In a similarly interesting twist of fate, McDonald’s found that 75% of customers read the menu board after they order while they wait for their food. Meal prep takes time and that’s when people who have paid and received change will be reading almost anything.
This is one part of a larger conceptual strategy Underhill proposes: the idea of zones.
Every environment has zones, where people are thinking about different things, focusing their eyes on different things, and even doing different things.
If you map out all the zones of a restaurant, the zone where someone is in line for food could be entirely different than the zone where someone is washing their hands after the bathroom. The zone where someone is getting condiments after they order is different than the zone where they enter the restaurant. Each of those signs require different considerations.
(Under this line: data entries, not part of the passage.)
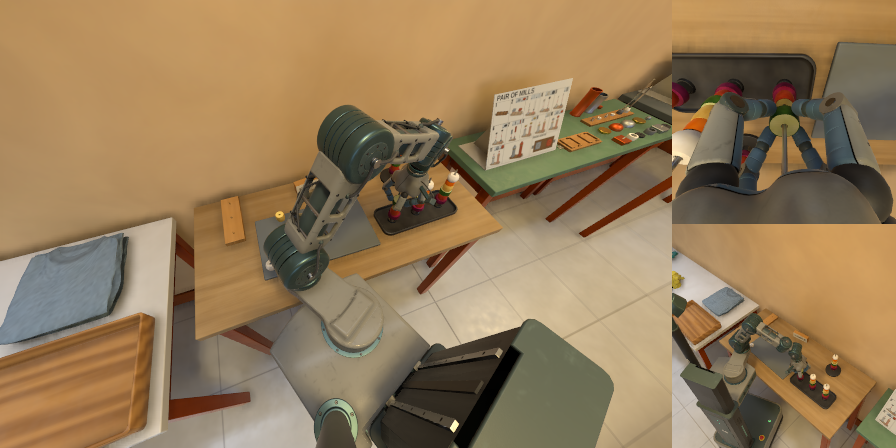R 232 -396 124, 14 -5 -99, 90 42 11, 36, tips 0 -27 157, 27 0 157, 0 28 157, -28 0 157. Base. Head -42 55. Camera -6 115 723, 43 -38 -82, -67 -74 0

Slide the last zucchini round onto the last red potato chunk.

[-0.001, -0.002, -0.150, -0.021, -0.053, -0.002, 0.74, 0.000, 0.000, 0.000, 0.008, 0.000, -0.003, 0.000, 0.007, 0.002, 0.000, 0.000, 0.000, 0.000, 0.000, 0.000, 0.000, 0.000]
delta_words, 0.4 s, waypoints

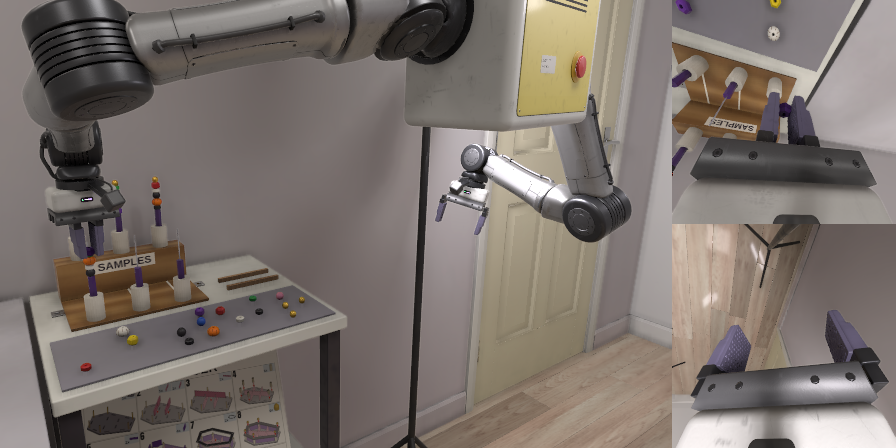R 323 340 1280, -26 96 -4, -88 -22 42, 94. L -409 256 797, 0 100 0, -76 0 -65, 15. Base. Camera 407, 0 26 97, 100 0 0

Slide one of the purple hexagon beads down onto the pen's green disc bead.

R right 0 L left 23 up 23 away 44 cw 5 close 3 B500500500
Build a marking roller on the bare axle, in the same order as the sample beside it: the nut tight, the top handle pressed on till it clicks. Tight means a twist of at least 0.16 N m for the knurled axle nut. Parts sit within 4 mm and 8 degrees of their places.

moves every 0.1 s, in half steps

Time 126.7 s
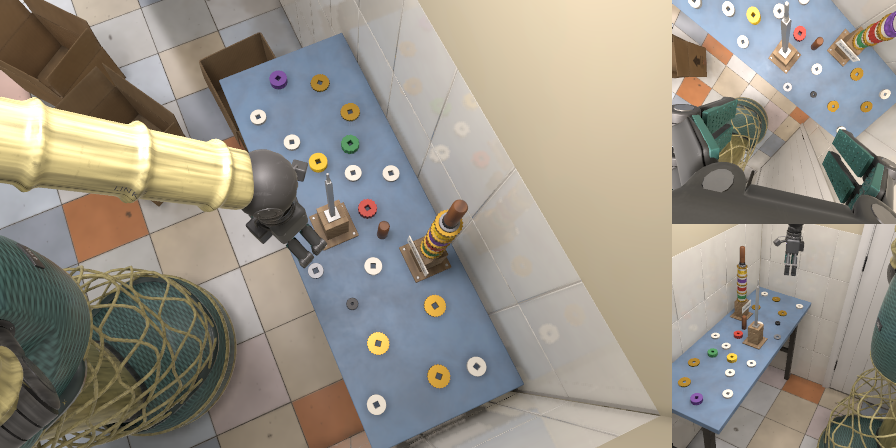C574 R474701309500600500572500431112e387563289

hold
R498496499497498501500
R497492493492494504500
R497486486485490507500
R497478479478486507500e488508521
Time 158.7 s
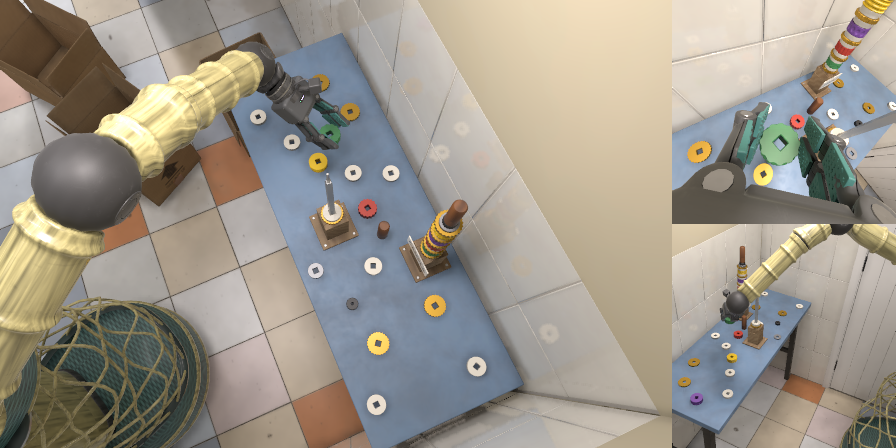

Think about the Subway ads. The ad right next to the map of the Manhattan MTA is probably going to get much more eye room than a random ad at the top. They would and should be zoned differently.
Underhill concludes:
“Thinking that every sign must stand on its own and contain an entire message is not only unimaginative, it’s ignorant of how human brains operate. Little advertising stickers stuck to your apples and pears are either the cleverest thing ever or the most obnoxious defacement of God’s bounty, depending on your point of view.”
While this does help with some strategy, there are some weird exceptions.
For example, what about the billboards?
While billboards are a commonly known medium, they defy a lot of Underhill’s principles around zones. It’s hard to decipher zones when the zone is rather homogenous. How do you distinguish between a bunch of irritated people sitting in traffic?
If you look up simple billboard tips, you might think that less words, succinct communication, clear messaging, and good color contrast are enough to make a billboard stick.
But, it’s tricky. You can’t necessarily put an actionable CTA on a billboard if drivers, cyclists, and bikers would see see your advertising on the go. The goal is more lofty. BM Outdoor suggests in their piece on the psychological impact of outdoor advertising that a billboards main objective is familiarity. To engrain your branding into the consciousness of the public.
To do this requires more than standard copy. It requires something more bold, more enduring. It needs to strike the balance of distraction, curiosity, and excitement.
I live in San Francisco, where the billboards almost becomes this avant-garde streak of messaging to seduce impressionable young techies.
Twilio has a famous one in SF, the Ask Your Developer series. But the billboard is only one part of a larger brand vision for Twilio.
CEO Jeff Lawson, titled his book Ask Your Developer and the words have become a minor rally cry for harnessing the power of software developers and unleashing their full talents. Seeing it over and over again helps that resonate and eventually drives that curiosity.
For younger startups, it can be a magic wand into prevalence.
Alex Krakov, former VP of Marketing at Lattice who wrote a brilliant piece on his experience buying billboards shares an interesting thought:
Billboards make startups feel bigger than they actually are. They make startups feel like a legit company. It might be silly, but many consumers think, “If they can buy a billboard, I’ll consider trusting their product.”
One of my favorites is Spotify, who runs regular billboards around the habits of their listeners and the passing of time.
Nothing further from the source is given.